Our Theories of Theories of Change: The Social Construction of Transformation, by Peter Jones

 
Theories of change are developed using a visual formalism of a logic model, representing a proposed template for action toward outcomes. The endorsement of a given ToC is sustained by persistent reference to it within organizational discourse, in a shared language between an organization and its sponsors or stakeholders, and through the presumption of individual updates to mental models. In this way the theory of change becomes a socially constructed artifact. [...]

The users of ToCs have expanded from funding agencies (many of whom are known for requiring a logic model of change with applications) to impact investing, normative social research, government policymakers. The provision of a working theory and logic model was presumed to represent an empirical and measurable basis, encoded in causal logic, to define how a program’s implementation would develop or result in preferred definite outcomes. However useful these models might be for the organizations involved, the pragmatic effectiveness and the theoretical support for such models is open to question. [...]

In social innovation studies, Paul Brest (2010) discusses both their value to philanthropy, and their issues, and the responses from “skeptics and agnostics.” Agnostics in particular raise the questions to which systemic designers should be attending:

“They believe that it is difficult to create a meaningful theory of change because social problems are complex and ever changing. Rather than spending time and money trying to craft or assess theories of change, agnostics think it is more productive for funders and grantees to focus instead on building great organizations.”

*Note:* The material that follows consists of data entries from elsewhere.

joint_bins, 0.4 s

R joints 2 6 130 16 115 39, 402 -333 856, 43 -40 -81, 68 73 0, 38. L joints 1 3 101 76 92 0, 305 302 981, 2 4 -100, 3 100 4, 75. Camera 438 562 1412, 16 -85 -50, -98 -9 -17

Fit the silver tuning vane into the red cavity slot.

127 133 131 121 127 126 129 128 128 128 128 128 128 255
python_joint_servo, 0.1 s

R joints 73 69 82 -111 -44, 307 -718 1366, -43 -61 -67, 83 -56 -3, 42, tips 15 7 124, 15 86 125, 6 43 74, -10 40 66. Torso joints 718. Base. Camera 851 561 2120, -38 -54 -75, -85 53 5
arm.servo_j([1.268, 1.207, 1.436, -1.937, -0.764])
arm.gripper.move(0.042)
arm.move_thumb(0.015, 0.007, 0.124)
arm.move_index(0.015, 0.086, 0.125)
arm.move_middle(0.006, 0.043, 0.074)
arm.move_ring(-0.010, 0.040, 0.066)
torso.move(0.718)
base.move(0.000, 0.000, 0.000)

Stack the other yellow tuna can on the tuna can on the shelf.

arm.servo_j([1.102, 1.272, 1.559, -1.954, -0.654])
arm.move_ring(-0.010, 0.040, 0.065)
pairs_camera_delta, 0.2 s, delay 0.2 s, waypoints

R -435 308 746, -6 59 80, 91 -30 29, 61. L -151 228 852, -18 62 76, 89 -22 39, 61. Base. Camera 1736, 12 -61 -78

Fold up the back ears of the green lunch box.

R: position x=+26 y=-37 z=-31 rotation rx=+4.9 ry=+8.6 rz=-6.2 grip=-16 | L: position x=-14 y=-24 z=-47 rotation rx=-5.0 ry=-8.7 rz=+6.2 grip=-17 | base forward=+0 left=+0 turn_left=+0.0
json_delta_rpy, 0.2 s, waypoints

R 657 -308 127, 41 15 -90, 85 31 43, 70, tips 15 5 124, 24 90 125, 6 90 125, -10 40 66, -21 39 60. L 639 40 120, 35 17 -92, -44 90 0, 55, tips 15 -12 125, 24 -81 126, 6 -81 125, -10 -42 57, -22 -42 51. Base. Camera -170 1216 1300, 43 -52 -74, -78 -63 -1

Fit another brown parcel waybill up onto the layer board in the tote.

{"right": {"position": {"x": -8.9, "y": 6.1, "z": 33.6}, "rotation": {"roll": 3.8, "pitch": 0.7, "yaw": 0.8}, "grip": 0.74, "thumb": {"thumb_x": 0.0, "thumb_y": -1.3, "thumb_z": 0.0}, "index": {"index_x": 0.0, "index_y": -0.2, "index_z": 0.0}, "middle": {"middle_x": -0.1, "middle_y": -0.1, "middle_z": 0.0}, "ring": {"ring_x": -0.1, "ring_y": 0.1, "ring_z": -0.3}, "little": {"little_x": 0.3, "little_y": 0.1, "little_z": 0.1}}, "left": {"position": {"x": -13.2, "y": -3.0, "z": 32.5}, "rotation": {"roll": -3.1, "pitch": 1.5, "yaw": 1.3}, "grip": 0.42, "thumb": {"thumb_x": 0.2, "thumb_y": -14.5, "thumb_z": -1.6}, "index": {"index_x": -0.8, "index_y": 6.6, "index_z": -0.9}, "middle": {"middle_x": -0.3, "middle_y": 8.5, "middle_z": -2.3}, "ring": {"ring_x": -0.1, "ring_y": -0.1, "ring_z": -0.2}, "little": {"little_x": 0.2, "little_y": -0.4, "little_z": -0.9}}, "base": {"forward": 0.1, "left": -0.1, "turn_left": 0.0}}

We might consider this outlook representative of any change model however. There are tensions between direct action (that benefits from relationship and learning) and designed interventions (that benefit from analysis of leverage anticipated to effect long-term impacts).

Typically, systems approaches value and build upon systemic reasoning from careful observations, such as leverage analysis of complex systems to determine the most productive investment of efforts or programmatic support. Complexity approaches favor more short learning interventions, coordinated iterations, and experiments to deploy proposals as learning probes.